The following recipes have a more mathematical flavor:

   def multinomial(*counts):
       "Number of distinct arrangements of a multiset."
       # Counter('abracadabra').values() → 5 2 2 1 1
       # multinomial(5, 2, 2, 1, 1) → 83160
       return prod(map(comb, accumulate(counts), counts))

   def powerset(iterable):
       "Subsequences of the iterable from shortest to longest."
       # powerset([1,2,3]) → () (1,) (2,) (3,) (1,2) (1,3) (2,3) (1,2,3)
       s = list(iterable)
       return chain.from_iterable(combinations(s, r) for r in range(len(s)+1))

   def sum_of_squares(iterable):
       "Add up the squares of the input values."
       # sum_of_squares([10, 20, 30]) → 1400
       return sumprod(*tee(iterable))

   def reshape(matrix, columns):
       "Reshape a 2-D matrix to have a given number of columns."
       # reshape([(0, 1), (2, 3), (4, 5)], 3) →  (0, 1, 2), (3, 4, 5)
       return batched(chain.from_iterable(matrix), columns, strict=True)

   def transpose(matrix):
       "Swap the rows and columns of a 2-D matrix."
       # transpose([(1, 2, 3), (11, 22, 33)]) → (1, 11) (2, 22) (3, 33)
       return zip(*matrix, strict=True)

   def matmul(m1, m2):
       "Multiply two matrices."
       # matmul([(7, 5), (3, 5)], [(2, 5), (7, 9)]) → (49, 80), (41, 60)
       n = len(m2[0])
       return batched(starmap(sumprod, product(m1, transpose(m2))), n)
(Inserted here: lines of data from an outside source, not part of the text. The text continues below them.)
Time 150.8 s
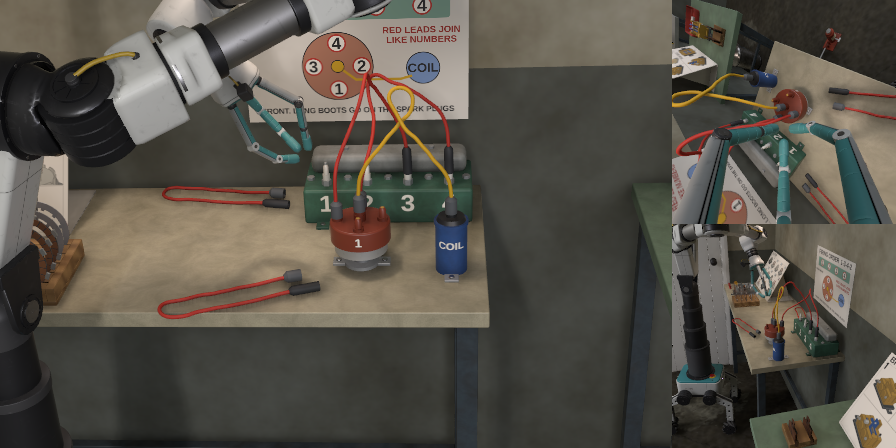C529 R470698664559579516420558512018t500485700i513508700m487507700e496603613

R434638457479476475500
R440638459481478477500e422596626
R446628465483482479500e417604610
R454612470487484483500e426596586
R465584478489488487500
   def convolve(signal, kernel):
       """Discrete linear convolution of two iterables.
       Equivalent to polynomial multiplication.
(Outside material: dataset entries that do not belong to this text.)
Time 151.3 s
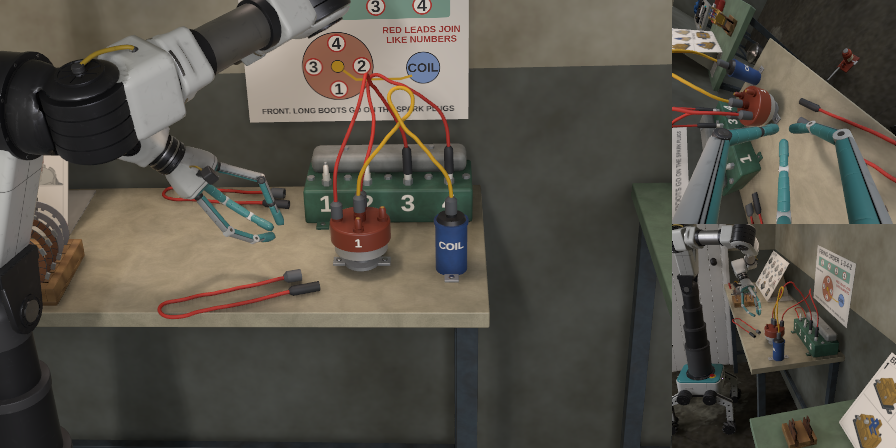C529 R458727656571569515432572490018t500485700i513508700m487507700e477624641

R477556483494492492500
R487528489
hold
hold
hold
       Convolutions are mathematically commutative; however, the inputs are
       evaluated differently.  The signal is consumed lazily and can be
       infinite. The kernel is fully consumed before the calculations begin.

       Article:  https://betterexplained.com/articles/intuitive-convolution/
       Video:    https://www.youtube.com/watch?v=KuXjwB4LzSA
       """
       # convolve([1, -1, -20], [1, -3]) → 1 -4 -17 60
       # convolve(data, [0.25, 0.25, 0.25, 0.25]) → Moving average (blur)
       # convolve(data, [1/2, 0, -1/2]) → 1st derivative estimate
       # convolve(data, [1, -2, 1]) → 2nd derivative estimate
       kernel = tuple(kernel)[::-1]
       n = len(kernel)
       padded_signal = chain(repeat(0, n-1), signal, repeat(0, n-1))
       windowed_signal = sliding_window(padded_signal, n)
       return map(sumprod, repeat(kernel), windowed_signal)

   def polynomial_from_roots(roots):
       """Compute a polynomial's coefficients from its roots.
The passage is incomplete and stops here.